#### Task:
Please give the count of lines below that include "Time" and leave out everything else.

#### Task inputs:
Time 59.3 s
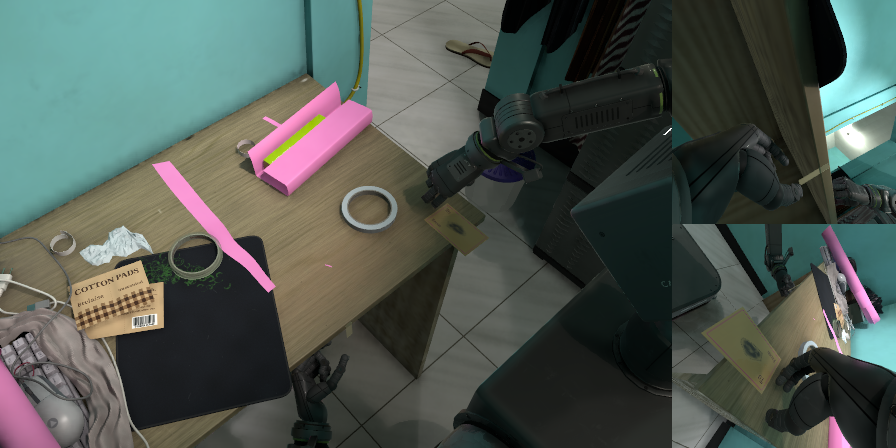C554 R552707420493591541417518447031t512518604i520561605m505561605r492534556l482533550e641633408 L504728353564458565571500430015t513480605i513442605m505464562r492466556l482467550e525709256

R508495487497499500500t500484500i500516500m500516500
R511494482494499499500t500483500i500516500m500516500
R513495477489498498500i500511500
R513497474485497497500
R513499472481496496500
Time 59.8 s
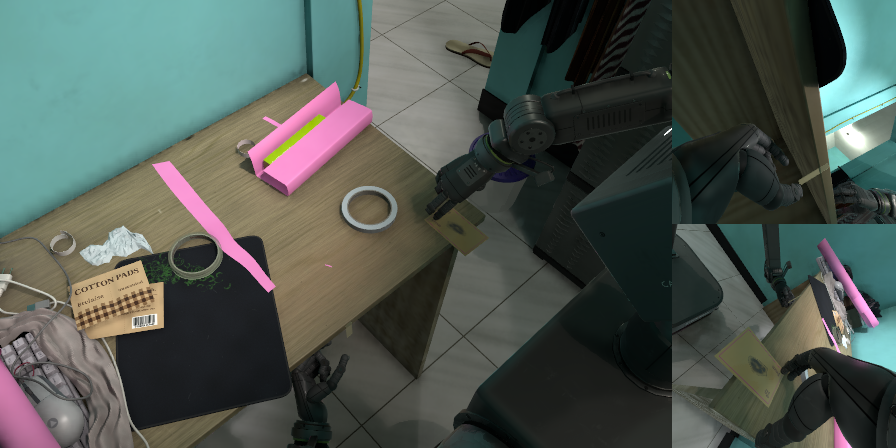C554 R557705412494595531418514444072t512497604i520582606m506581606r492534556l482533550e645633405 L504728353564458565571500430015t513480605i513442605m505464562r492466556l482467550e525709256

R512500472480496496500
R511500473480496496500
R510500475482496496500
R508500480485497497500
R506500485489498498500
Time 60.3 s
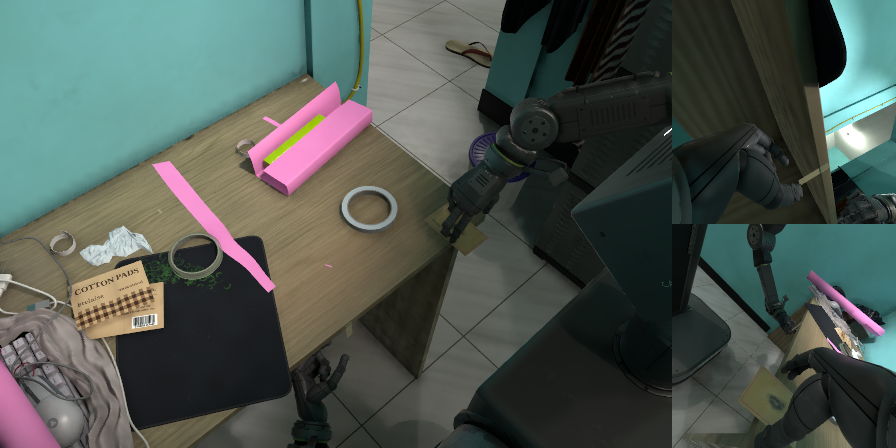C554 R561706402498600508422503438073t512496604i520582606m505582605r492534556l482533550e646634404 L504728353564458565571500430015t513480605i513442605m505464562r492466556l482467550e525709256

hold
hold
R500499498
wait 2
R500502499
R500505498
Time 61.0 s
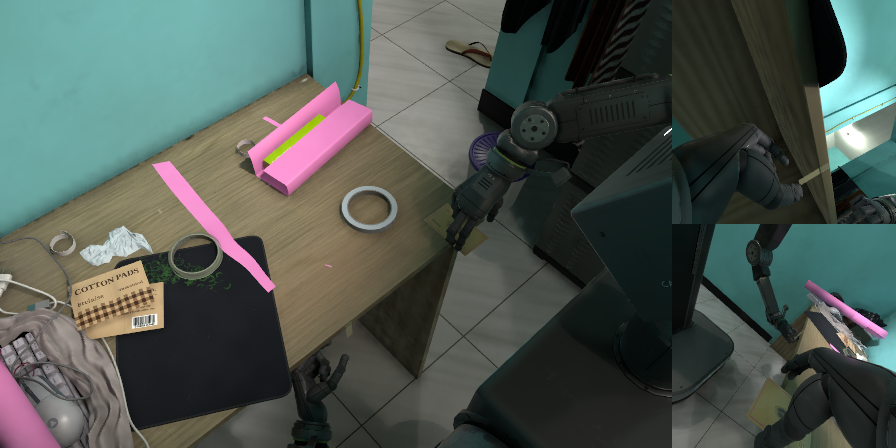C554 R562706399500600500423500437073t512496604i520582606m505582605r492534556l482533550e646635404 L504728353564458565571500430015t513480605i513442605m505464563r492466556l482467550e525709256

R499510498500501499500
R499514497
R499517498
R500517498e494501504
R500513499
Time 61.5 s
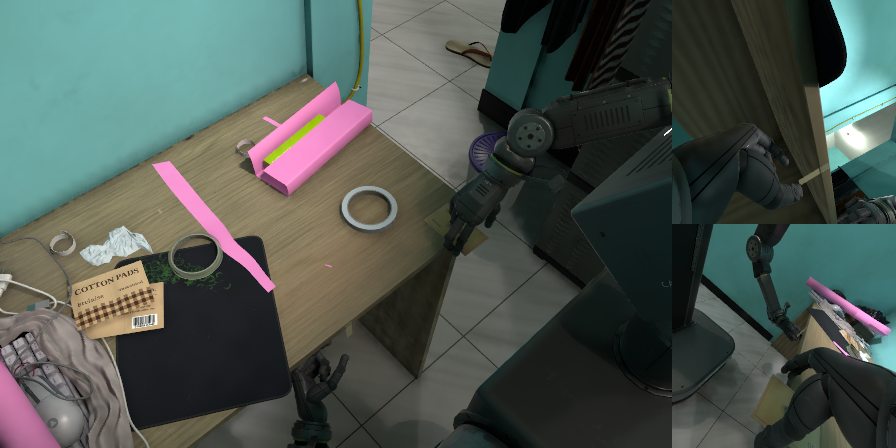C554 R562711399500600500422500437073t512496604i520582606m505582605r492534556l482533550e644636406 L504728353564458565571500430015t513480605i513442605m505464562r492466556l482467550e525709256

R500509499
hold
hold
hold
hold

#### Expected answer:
5